Question

I can get the output I need using R, but I can not reproduce within python's rpy2 module.

In R:

> wilcox.test(c(1,2,3), c(100,200,300), alternative = "less")$p.value

gives

[1] 0.05

In python:

import rpy2.robjects as robjects
rwilcox = robjects.r['wilcox.test']
x = robjects.IntVector([1,2,3,])
y = robjects.IntVector([100,200,300])
z = rwilcox(x,y, alternative = "less")
print z

gives:

Wilcoxon rank sum test  
data:  1:3 and c(100L, 200L, 300L)  
W = 0, p-value = 0.05  
alternative hypothesis: true location shift is less than 0 

And:

z1 = z.rx('p.value')
print z1

gives:

$p.value  
[1] 0.05

Still trying to get a final value of 0.05 stored as a variable, but this seems to be closer to a final answer.

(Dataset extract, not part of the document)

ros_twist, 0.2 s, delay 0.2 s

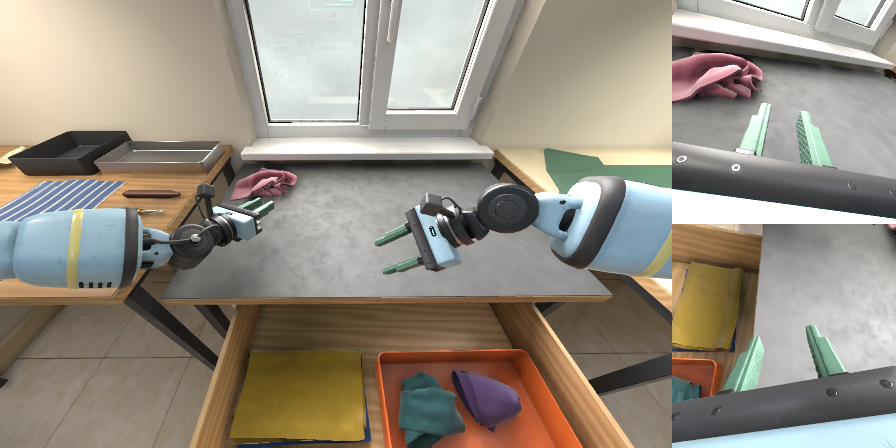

I am unable to figure out what my python code needs to be to to store the p.value in a new variable.

Was it helpful?

Solution 2

Just using list() ?

pval = z.rx2('p-value')
print list(pval) # [0.05]

rpy2 also works well with numpy:

import numpy
pval = numpy.array(pval)
print pval       # array([ 0.05])

http://rpy.sourceforge.net/rpy2/doc-2.3/html/numpy.html#from-rpy2-to-numpy

OTHER TIPS

z1 is a ListVector containing one FloatVector with one element:

>>> z1
<ListVector - Python:0x4173368 / R:0x36fa648>
[FloatVector]
  p.value: <class 'rpy2.robjects.vectors.FloatVector'>
  <FloatVector - Python:0x4173290 / R:0x35e6b38>
[0.050000]

You can extract the float itself with z1[0][0] or just float(z1[0]):

>>> z1[0][0]
0.05
>>> type(z1[0][0])
<type 'float'>
>>> float(z1[0])
0.05

In general you are going to have an easier time figuring out what is going on in an interactive session if you just supply the name of the object you want a representation of. Using print x statement transforms things through str(x) when the repr(x) representation used implicitly by the interactive loop is much more helpful. If you are doing things in a script, use print repr(x) instead.